About 57% of the 30.3 million housing units added from 2005 to 2020 will be rentals, Nelson says.
“So many of our federal and state and local policies are driven by the assumption that homownership is inherently preferred over renting,” he says.
While I still know what’s at stake in the realm of the economy, I’m seeing things like this in the realm of politics where unfortunately economic decisions and policy are made. The Hill’s Blog Briefing Room reports this tidbit from Iowa’s Senator Grassley. (Okay, he’s a Republican so, I’m making that PC error of not regurgitating the news for you again.)
President Obama is too inexperienced in national politics to really understand the legislative process, Sen. Chuck Grassley (R-Iowa) said Wednesday.
Grassley, who as a lead negotiator of the bipartisan healthcare reform deal the president supports has dealt often with Obama, said that while he likes the president personally, Obama effectively only had two years of experience in national politics.
“I think that he is a good person, and good-intentioned,” Grassley, the ranking member of the Senate Finance Committee, said in a radio interview. “But I believe he didn’t serve in government long enough to understand really how things work.”
“Remember, he was in the Senate four years, but effectively only two years because he spent two years where he was hardly ever here at all — he was campaigning for president,” Grassley said. “He really does not have an understanding of how Congress operates.”
Then there’s this from CNN.
As President Obama approaches 200 days in the White House, a new national poll shows his approval rating has dropped seven points since the 100-day mark in April.

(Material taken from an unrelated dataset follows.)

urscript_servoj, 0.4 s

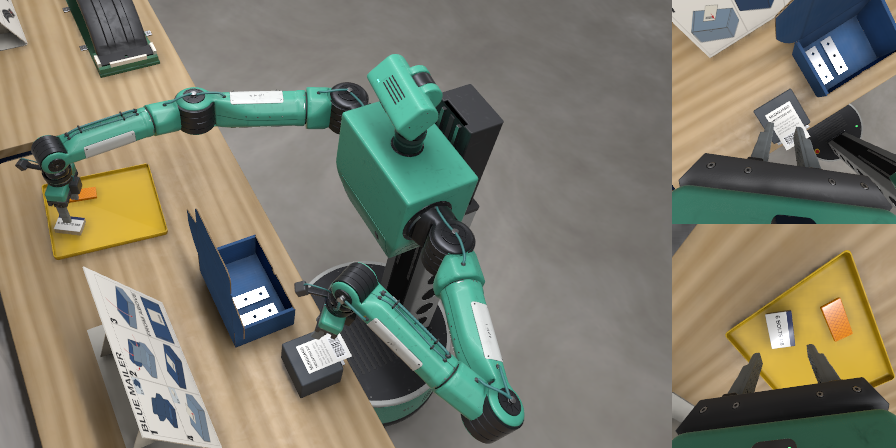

If we were going to get anything other than enhanced status quo, it should’ve happened by now. I have see nothing but policy chaos that’s giving tactical advantages to lobbyists who know how to use them when they get them. The press appears focused on birther conspiracies and public meetings where honest citizens with honest questions are being disrupted by red meanie Republicans and green seeking industry plants. The Democratic leadership and the administration appear at sea to deal with anything but orchestrated Obama love-ins. They seem completely unprepared to handle the situation. I’m waiting to see how long Rahm and Axelrod will be able to orchestrate the rock tours before the reality of the chaos leaks on to the stage. Who will play the role of the Hell’s Angels then?
It’s still about the economy and the jobs. It’s about re-creating financial markets so they function free of the monopoly behaviour that drove this last financial crisis. We need the government in there as an honest broker of interests. We need them to not pick teams but act like a referee. Maybe it’s because the press is also so dysfunctional that I’m not seeing any real change. If all we get is enhanced status quo, we’ll fall right back into the problems we had last year and it will be much harder to correct them this time. The administration needs to stop this ADD policy behavior which encourages lobbyists to step in to fill the void of change when public attention has moved to the next vortex of chaos.